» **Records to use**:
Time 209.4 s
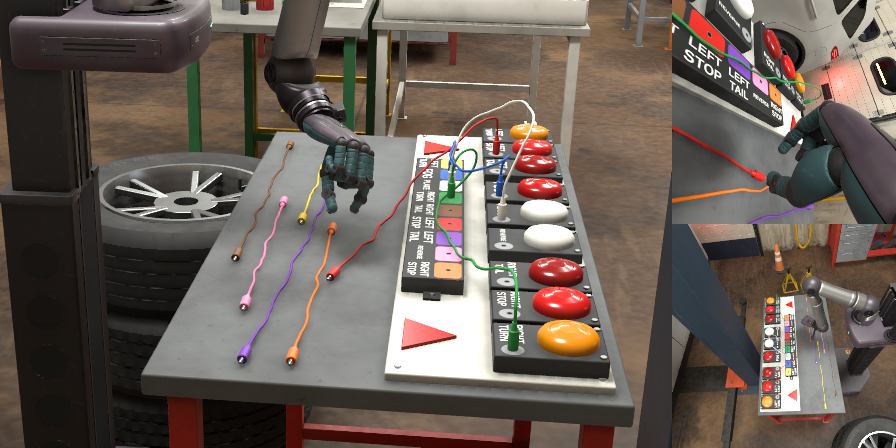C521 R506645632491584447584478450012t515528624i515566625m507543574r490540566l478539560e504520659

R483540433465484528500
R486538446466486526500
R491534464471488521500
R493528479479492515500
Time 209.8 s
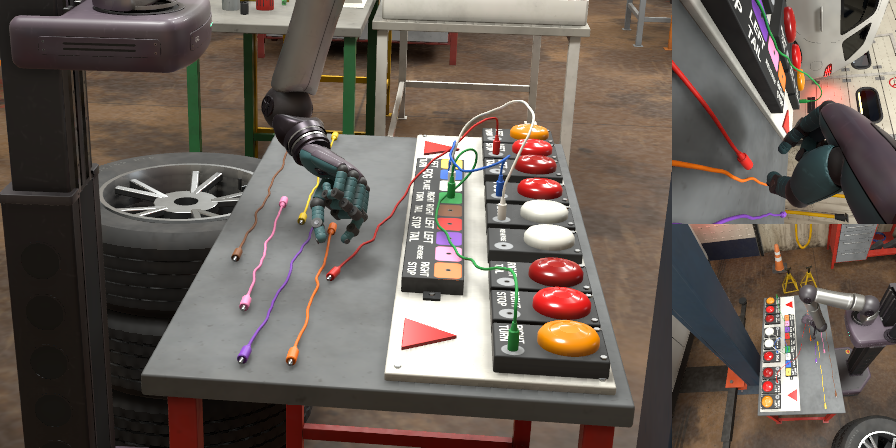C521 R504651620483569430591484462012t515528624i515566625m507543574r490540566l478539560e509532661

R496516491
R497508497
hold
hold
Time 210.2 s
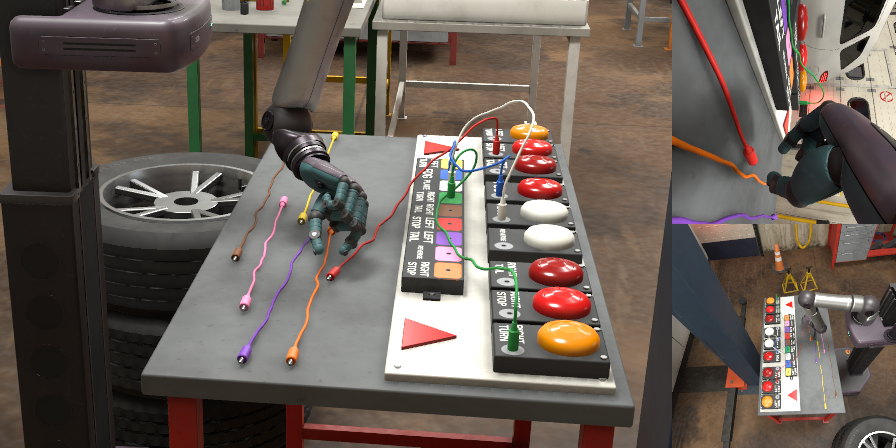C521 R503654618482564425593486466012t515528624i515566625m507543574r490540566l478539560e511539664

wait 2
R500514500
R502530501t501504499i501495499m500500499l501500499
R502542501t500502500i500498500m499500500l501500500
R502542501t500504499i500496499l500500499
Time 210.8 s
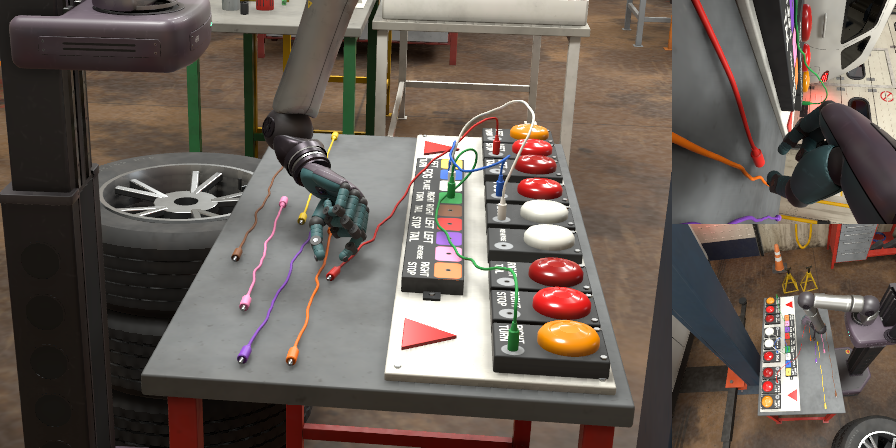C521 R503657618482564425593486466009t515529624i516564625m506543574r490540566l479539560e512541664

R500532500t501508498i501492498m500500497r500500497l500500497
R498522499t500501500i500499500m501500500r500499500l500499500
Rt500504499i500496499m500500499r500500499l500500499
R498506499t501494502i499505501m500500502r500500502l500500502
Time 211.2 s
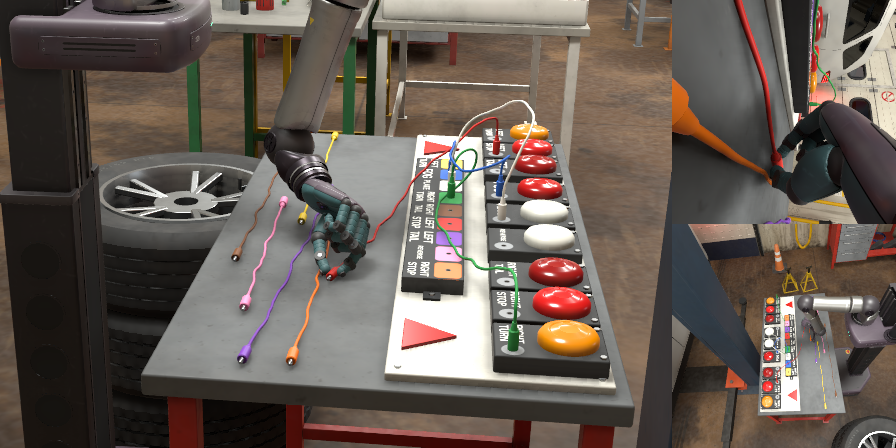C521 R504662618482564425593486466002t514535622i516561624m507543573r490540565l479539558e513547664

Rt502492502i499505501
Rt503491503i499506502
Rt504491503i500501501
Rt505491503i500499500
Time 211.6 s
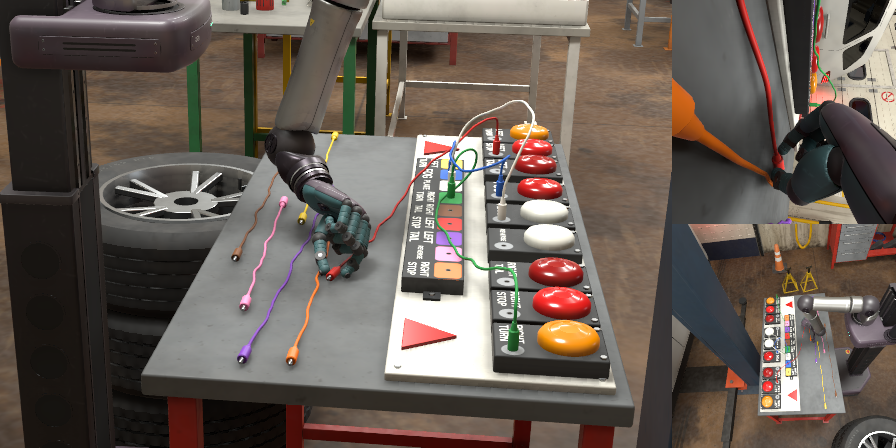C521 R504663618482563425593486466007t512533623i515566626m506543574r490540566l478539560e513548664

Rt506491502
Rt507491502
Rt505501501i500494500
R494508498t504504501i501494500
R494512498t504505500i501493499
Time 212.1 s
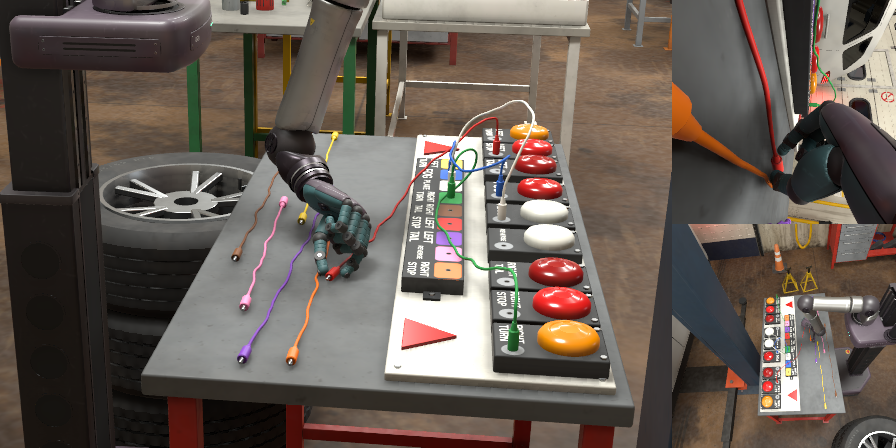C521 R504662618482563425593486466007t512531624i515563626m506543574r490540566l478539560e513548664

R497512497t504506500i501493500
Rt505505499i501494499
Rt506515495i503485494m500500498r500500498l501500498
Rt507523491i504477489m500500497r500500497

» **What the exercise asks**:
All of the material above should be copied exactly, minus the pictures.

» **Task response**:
Time 209.4 s
C521 R506645632491584447584478450012t515528624i515566625m507543574r490540566l478539560e504520659

R483540433465484528500
R486538446466486526500
R491534464471488521500
R493528479479492515500
Time 209.8 s
C521 R504651620483569430591484462012t515528624i515566625m507543574r490540566l478539560e509532661

R496516491
R497508497
hold
hold
Time 210.2 s
C521 R503654618482564425593486466012t515528624i515566625m507543574r490540566l478539560e511539664

wait 2
R500514500
R502530501t501504499i501495499m500500499l501500499
R502542501t500502500i500498500m499500500l501500500
R502542501t500504499i500496499l500500499
Time 210.8 s
C521 R503657618482564425593486466009t515529624i516564625m506543574r490540566l479539560e512541664

R500532500t501508498i501492498m500500497r500500497l500500497
R498522499t500501500i500499500m501500500r500499500l500499500
Rt500504499i500496499m500500499r500500499l500500499
R498506499t501494502i499505501m500500502r500500502l500500502
Time 211.2 s
C521 R504662618482564425593486466002t514535622i516561624m507543573r490540565l479539558e513547664

Rt502492502i499505501
Rt503491503i499506502
Rt504491503i500501501
Rt505491503i500499500
Time 211.6 s
C521 R504663618482563425593486466007t512533623i515566626m506543574r490540566l478539560e513548664

Rt506491502
Rt507491502
Rt505501501i500494500
R494508498t504504501i501494500
R494512498t504505500i501493499
Time 212.1 s
C521 R504662618482563425593486466007t512531624i515563626m506543574r490540566l478539560e513548664

R497512497t504506500i501493500
Rt505505499i501494499
Rt506515495i503485494m500500498r500500498l501500498
Rt507523491i504477489m500500497r500500497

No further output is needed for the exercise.